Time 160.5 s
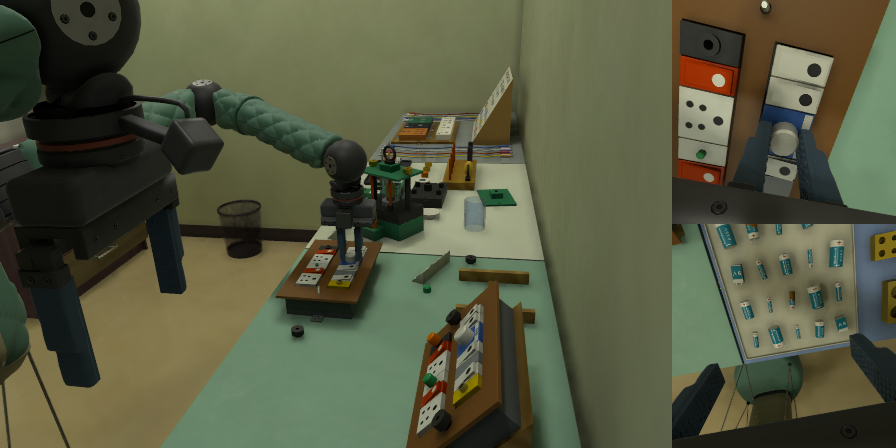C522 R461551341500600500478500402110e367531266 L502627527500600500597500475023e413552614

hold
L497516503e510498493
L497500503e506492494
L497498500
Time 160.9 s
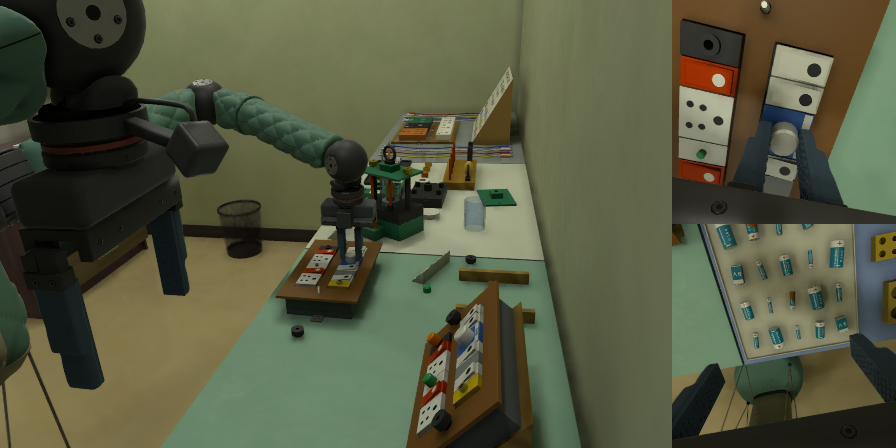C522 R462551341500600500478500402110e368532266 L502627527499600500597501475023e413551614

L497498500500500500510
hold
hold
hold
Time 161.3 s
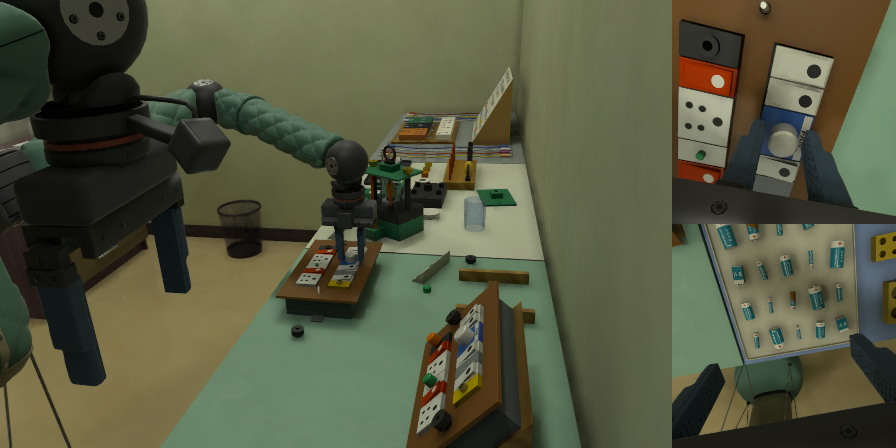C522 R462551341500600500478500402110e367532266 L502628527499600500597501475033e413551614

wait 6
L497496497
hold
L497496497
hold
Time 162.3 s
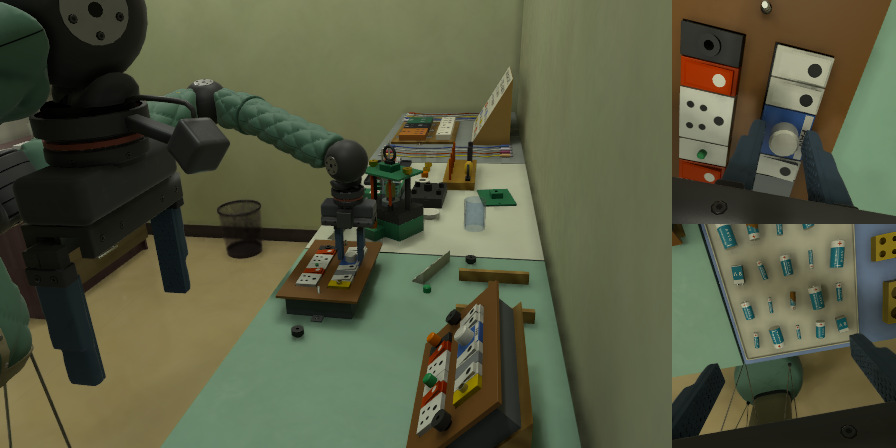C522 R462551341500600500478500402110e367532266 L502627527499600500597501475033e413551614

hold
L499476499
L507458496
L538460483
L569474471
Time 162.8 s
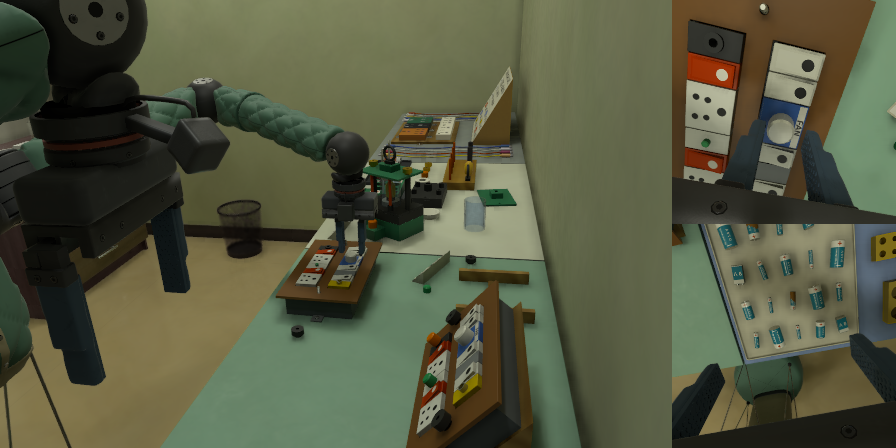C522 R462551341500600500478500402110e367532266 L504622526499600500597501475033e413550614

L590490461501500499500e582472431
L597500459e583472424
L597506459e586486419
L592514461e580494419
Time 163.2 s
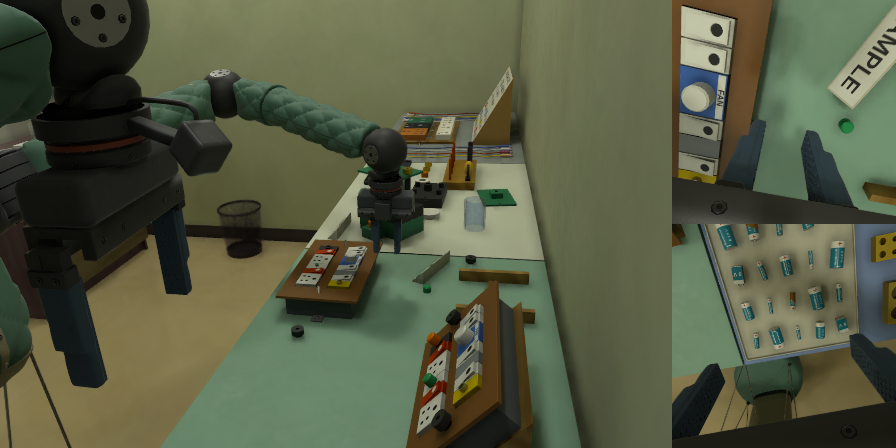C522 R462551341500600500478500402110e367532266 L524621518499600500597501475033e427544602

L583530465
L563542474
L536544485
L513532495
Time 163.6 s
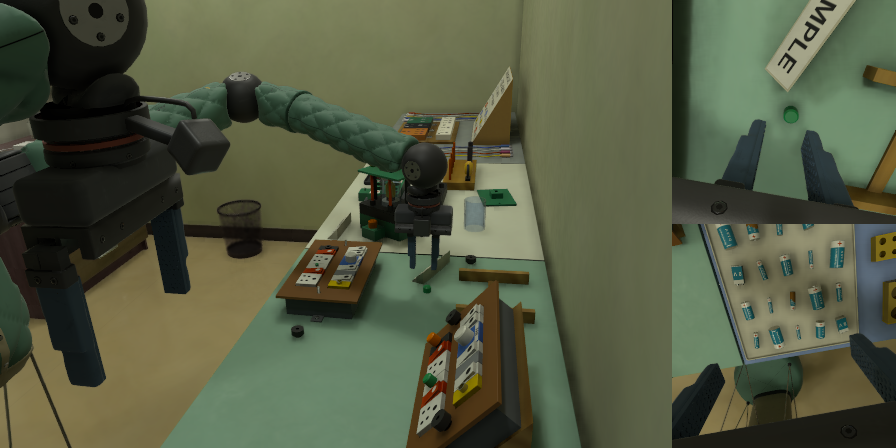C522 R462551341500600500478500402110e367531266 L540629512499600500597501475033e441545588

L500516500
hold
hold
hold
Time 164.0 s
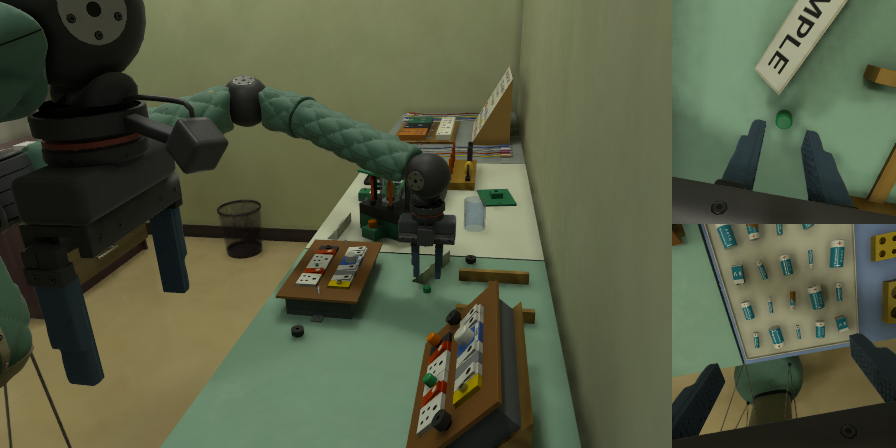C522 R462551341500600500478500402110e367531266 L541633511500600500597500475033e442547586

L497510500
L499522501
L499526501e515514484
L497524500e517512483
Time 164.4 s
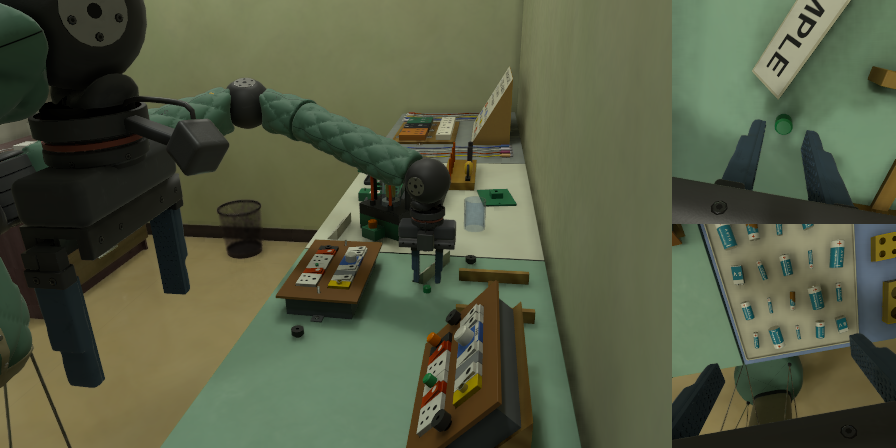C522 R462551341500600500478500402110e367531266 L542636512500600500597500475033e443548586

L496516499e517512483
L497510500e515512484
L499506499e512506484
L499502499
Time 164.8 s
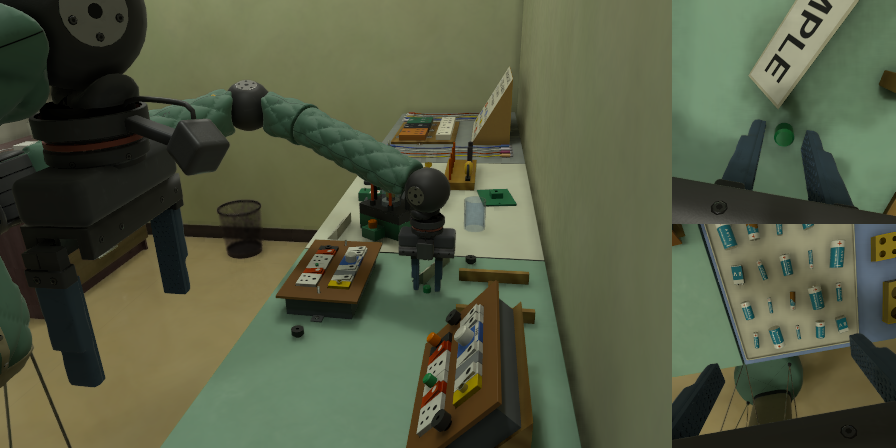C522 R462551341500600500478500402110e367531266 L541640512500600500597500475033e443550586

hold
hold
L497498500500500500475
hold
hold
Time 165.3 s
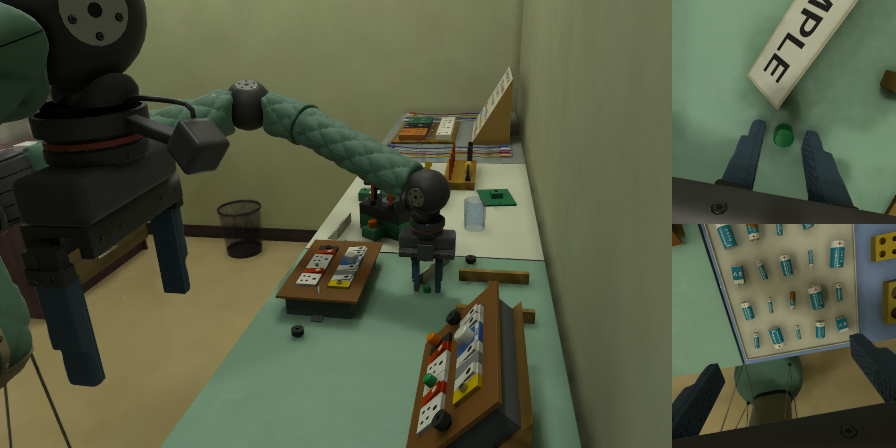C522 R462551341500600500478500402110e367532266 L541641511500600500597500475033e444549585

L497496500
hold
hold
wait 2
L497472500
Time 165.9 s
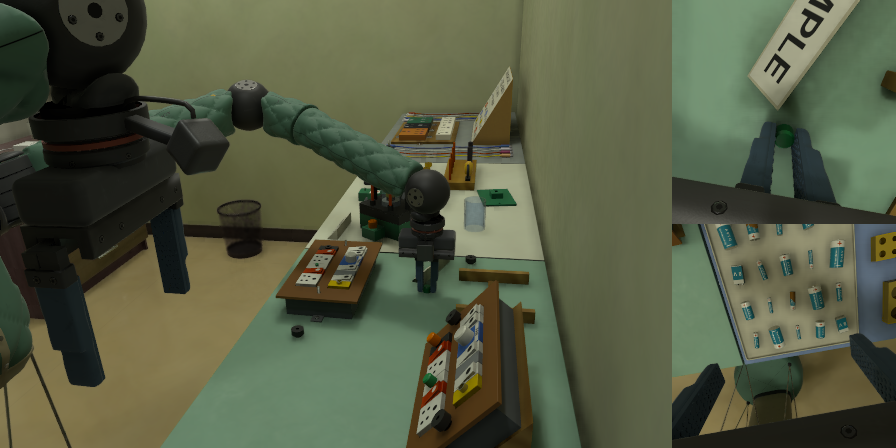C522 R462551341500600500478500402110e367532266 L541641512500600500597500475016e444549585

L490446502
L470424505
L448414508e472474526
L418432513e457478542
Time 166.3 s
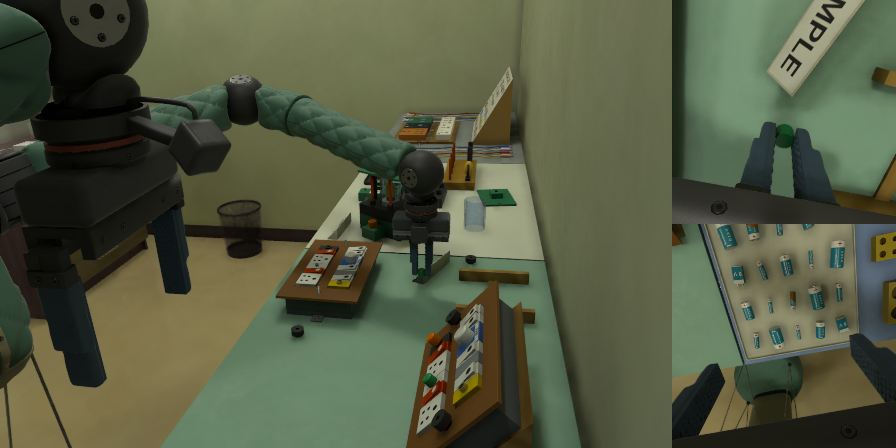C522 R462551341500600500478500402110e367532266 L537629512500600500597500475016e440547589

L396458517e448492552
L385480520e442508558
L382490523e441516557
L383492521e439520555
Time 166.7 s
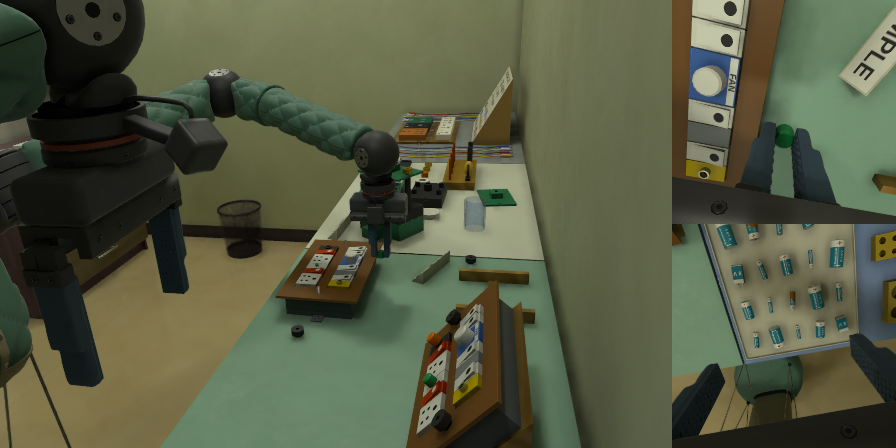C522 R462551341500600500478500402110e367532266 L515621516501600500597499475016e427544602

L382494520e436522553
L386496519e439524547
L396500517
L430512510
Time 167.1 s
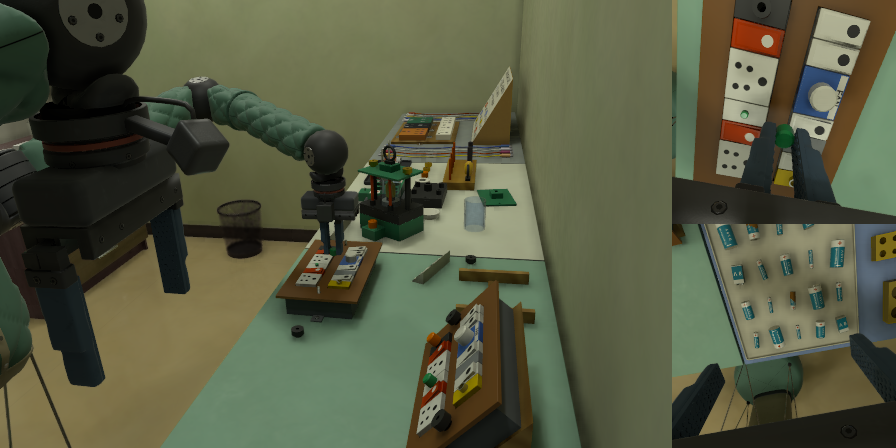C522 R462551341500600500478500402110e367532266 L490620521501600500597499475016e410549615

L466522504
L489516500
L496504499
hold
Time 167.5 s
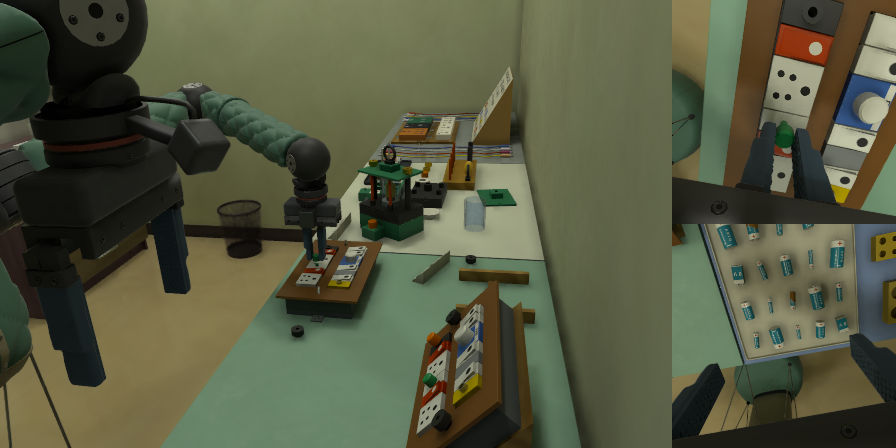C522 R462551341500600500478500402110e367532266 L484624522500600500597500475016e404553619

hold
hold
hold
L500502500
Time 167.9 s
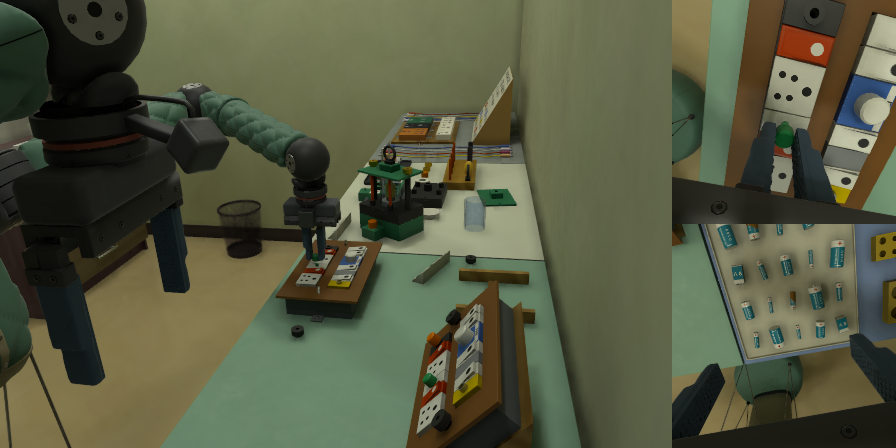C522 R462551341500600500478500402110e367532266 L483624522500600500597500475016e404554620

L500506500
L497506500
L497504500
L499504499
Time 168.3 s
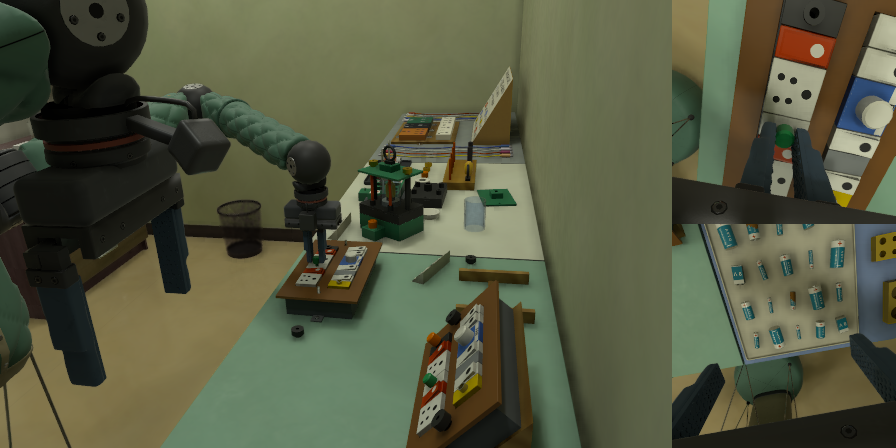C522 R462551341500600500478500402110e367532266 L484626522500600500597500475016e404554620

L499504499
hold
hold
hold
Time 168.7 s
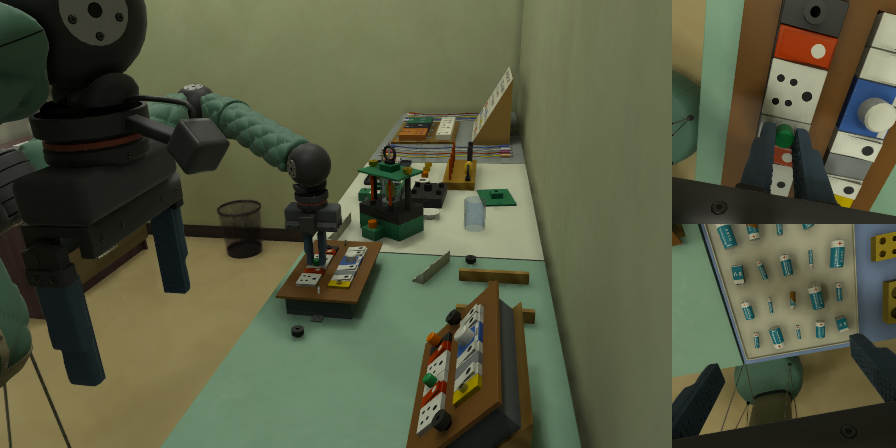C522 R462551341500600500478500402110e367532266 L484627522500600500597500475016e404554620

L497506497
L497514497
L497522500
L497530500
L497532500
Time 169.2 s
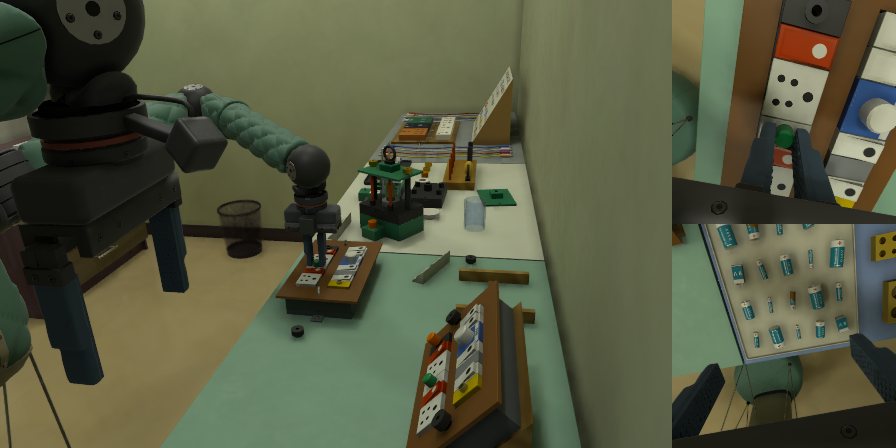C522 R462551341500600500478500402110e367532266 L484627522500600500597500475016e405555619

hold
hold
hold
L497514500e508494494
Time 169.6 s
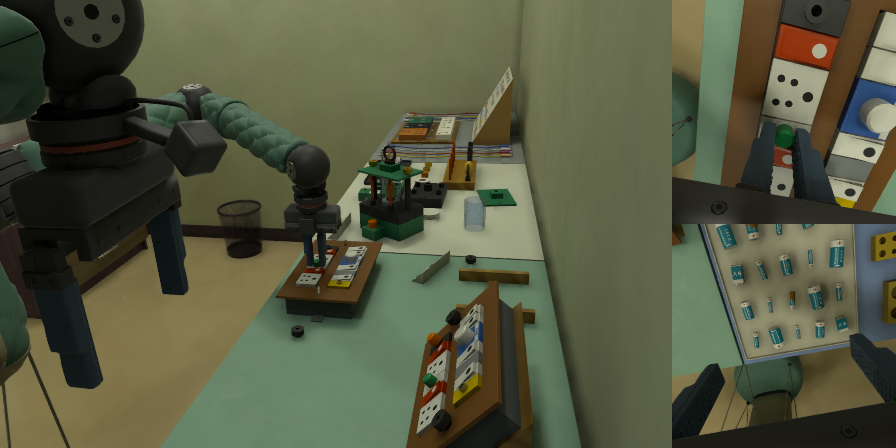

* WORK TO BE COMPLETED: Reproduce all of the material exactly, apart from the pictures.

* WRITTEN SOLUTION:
Time 160.5 s
C522 R461551341500600500478500402110e367531266 L502627527500600500597500475023e413552614

hold
L497516503e510498493
L497500503e506492494
L497498500
Time 160.9 s
C522 R462551341500600500478500402110e368532266 L502627527499600500597501475023e413551614

L497498500500500500510
hold
hold
hold
Time 161.3 s
C522 R462551341500600500478500402110e367532266 L502628527499600500597501475033e413551614

wait 6
L497496497
hold
L497496497
hold
Time 162.3 s
C522 R462551341500600500478500402110e367532266 L502627527499600500597501475033e413551614

hold
L499476499
L507458496
L538460483
L569474471
Time 162.8 s
C522 R462551341500600500478500402110e367532266 L504622526499600500597501475033e413550614

L590490461501500499500e582472431
L597500459e583472424
L597506459e586486419
L592514461e580494419
Time 163.2 s
C522 R462551341500600500478500402110e367532266 L524621518499600500597501475033e427544602

L583530465
L563542474
L536544485
L513532495
Time 163.6 s
C522 R462551341500600500478500402110e367531266 L540629512499600500597501475033e441545588

L500516500
hold
hold
hold
Time 164.0 s
C522 R462551341500600500478500402110e367531266 L541633511500600500597500475033e442547586

L497510500
L499522501
L499526501e515514484
L497524500e517512483
Time 164.4 s
C522 R462551341500600500478500402110e367531266 L542636512500600500597500475033e443548586

L496516499e517512483
L497510500e515512484
L499506499e512506484
L499502499
Time 164.8 s
C522 R462551341500600500478500402110e367531266 L541640512500600500597500475033e443550586

hold
hold
L497498500500500500475
hold
hold
Time 165.3 s
C522 R462551341500600500478500402110e367532266 L541641511500600500597500475033e444549585

L497496500
hold
hold
wait 2
L497472500
Time 165.9 s
C522 R462551341500600500478500402110e367532266 L541641512500600500597500475016e444549585

L490446502
L470424505
L448414508e472474526
L418432513e457478542
Time 166.3 s
C522 R462551341500600500478500402110e367532266 L537629512500600500597500475016e440547589

L396458517e448492552
L385480520e442508558
L382490523e441516557
L383492521e439520555
Time 166.7 s
C522 R462551341500600500478500402110e367532266 L515621516501600500597499475016e427544602

L382494520e436522553
L386496519e439524547
L396500517
L430512510
Time 167.1 s
C522 R462551341500600500478500402110e367532266 L490620521501600500597499475016e410549615

L466522504
L489516500
L496504499
hold
Time 167.5 s
C522 R462551341500600500478500402110e367532266 L484624522500600500597500475016e404553619

hold
hold
hold
L500502500
Time 167.9 s
C522 R462551341500600500478500402110e367532266 L483624522500600500597500475016e404554620

L500506500
L497506500
L497504500
L499504499
Time 168.3 s
C522 R462551341500600500478500402110e367532266 L484626522500600500597500475016e404554620

L499504499
hold
hold
hold
Time 168.7 s
C522 R462551341500600500478500402110e367532266 L484627522500600500597500475016e404554620

L497506497
L497514497
L497522500
L497530500
L497532500
Time 169.2 s
C522 R462551341500600500478500402110e367532266 L484627522500600500597500475016e405555619

hold
hold
hold
L497514500e508494494
Time 169.6 s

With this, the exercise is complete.